Two analysts can’t do everything, of course, and often working group researchers want or need to dig deep into their own analysis. With a dozen or so members in any given group, synchronized coding practices and reproducible scripts are crucial for efficient work. Yet most researchers never receive formal training on collaborative data analysis, partly because many individual academics rarely develop scripts in large groups. 

Data analysts help facilitate better collaborative synthesis by teaching a suite of tools specifically designed to make coding with others easier. These include formal workshops on using GitHub or the Tidyverse R package, which promote easier remote collaboration or common and readable coding syntax, respectively. 

Credit: NCEAS, CC BY-SA 4.0

The analysts meet with the Drought Effects working group, plugging into their conversation and giving the group an extra pair of hands in the analysis.

Outside of formal workshops, analysts are always looking for ways that code can be more efficient or more reproducible. And they’re well equipped to do so: as part of the larger data science community at NCEAS, they’re constantly learning new and better ways to code. This is particularly important in today’s rapidly developing software environment. 

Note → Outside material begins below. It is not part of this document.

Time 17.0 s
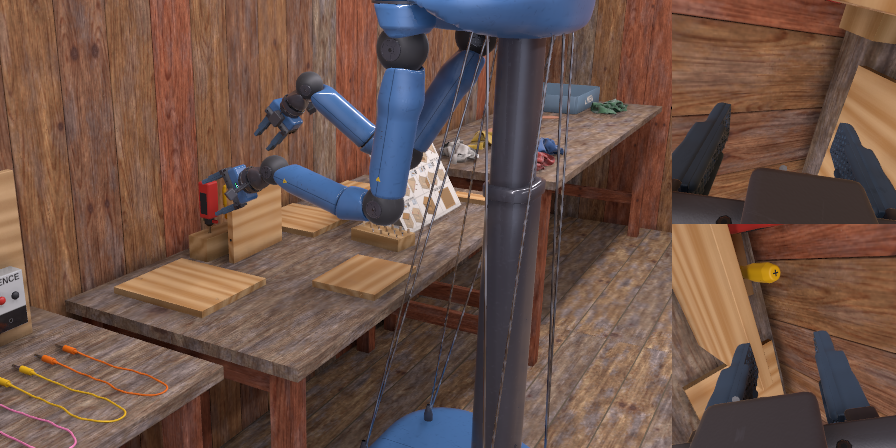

The analysts tap into the cutting edge of data science in the same way specialized researchers tap into cutting edge conversations in their discipline. “I feel super comfortable just asking people, hey, does anyone know how to do this?,” remarks Angel on the NCEAS data science community. “I could always ask ‘how do I resolve this error?’ Or, ‘is there a more efficient way that this piece of code could be written?’” The resulting knowledge trickles out to working groups—and the final analysis is built to the highest standards of reproducibility.

Little things, big things

Certain groups have started to realize that analysts can be useful in all sorts of ways. For example, the Plant Reproduction group realized that their LTER All Scientists’ Meeting poster should include a key table that they didn’t yet have made. So they called on Nick and Angel, who put together the figure in time for the meeting. 

The analysts started holding office hours once a week to give synthesis researchers a chance to request help. Lead PI of the Plant Reproduction group, Jalene, visited the first one, asking for help with a small data summary task. In others, Nick and Angel walked researchers through nuances of GitHub or taught nifty coding functions that avoid convoluted code. These aren’t full blown workshops, but a quick refresher or tutorial to circumvent an impending roadblock. 

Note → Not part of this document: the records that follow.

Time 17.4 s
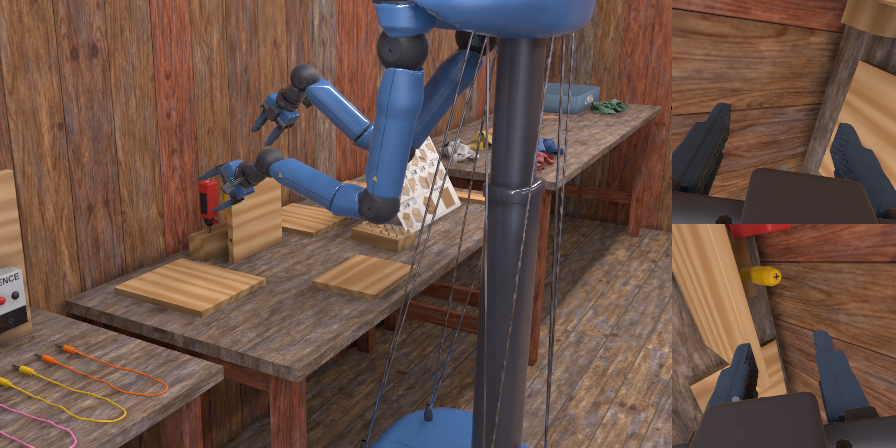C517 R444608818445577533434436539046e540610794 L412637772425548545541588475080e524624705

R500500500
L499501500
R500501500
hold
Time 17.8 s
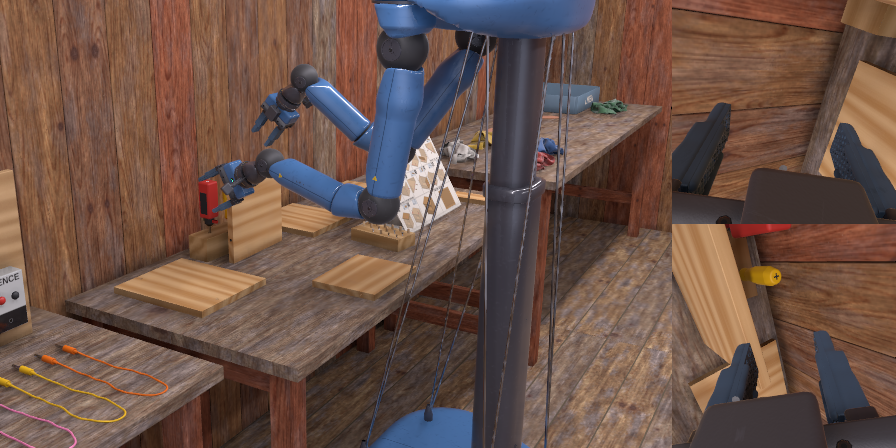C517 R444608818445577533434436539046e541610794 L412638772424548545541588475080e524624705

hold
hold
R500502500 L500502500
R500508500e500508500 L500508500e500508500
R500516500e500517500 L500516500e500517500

“Office hours are perfect because the time is already allocated to helping groups,” says Angel. “It doesn’t have to be an email. People can pop into the standing meeting and ask, “Hey, can you help me troubleshoot my code real quick?” So far, each office hours has been well attended—indicating that they’re a much appreciated resource.

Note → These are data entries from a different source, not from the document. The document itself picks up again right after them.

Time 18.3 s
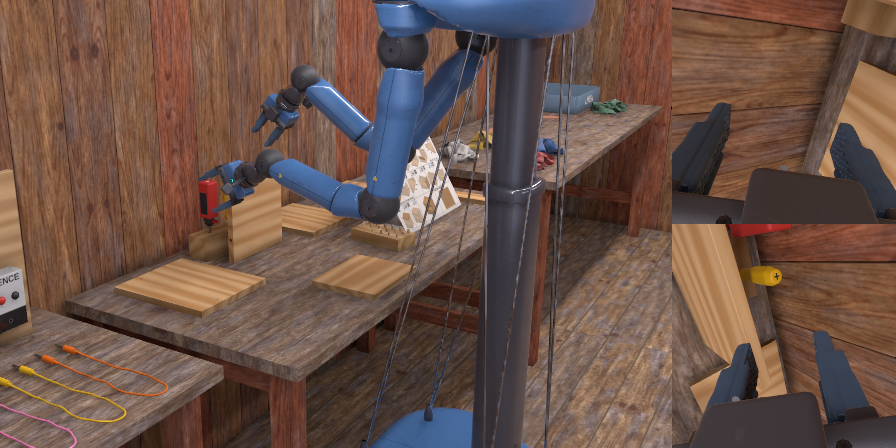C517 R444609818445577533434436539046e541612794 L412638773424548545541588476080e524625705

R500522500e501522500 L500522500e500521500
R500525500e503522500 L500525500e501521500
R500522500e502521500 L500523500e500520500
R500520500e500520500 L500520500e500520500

Synthesis science: part concept, part mechanics

With five active working groups analyzing everything from silica exports in rivers across the globe to soil metagenomic data, data analysts by nature must perform a wide range of tasks. And, while they don’t have the specific ecological expertise that working group researchers do, they are skilled data scientists, always searching for better, more efficient, and innovative ways of processing data.

“Synthesis science really is defined by data harmonization and data synchronization, data management, quality assurance, quality control type problems,” says Nick. “My goal is to meet all of these data obstacles and then either reduce or eliminate them so that the group can keep moving at full speed.”

“The analogy I’ve settled on for these groups is that they’re architects and we’re carpenters. They’re building a house and they’re like, ‘Oh, we need a super cool custom dining room table with roughly these dimensions,’” reflects Nick. Then, the analysts go build the table. Or write the script.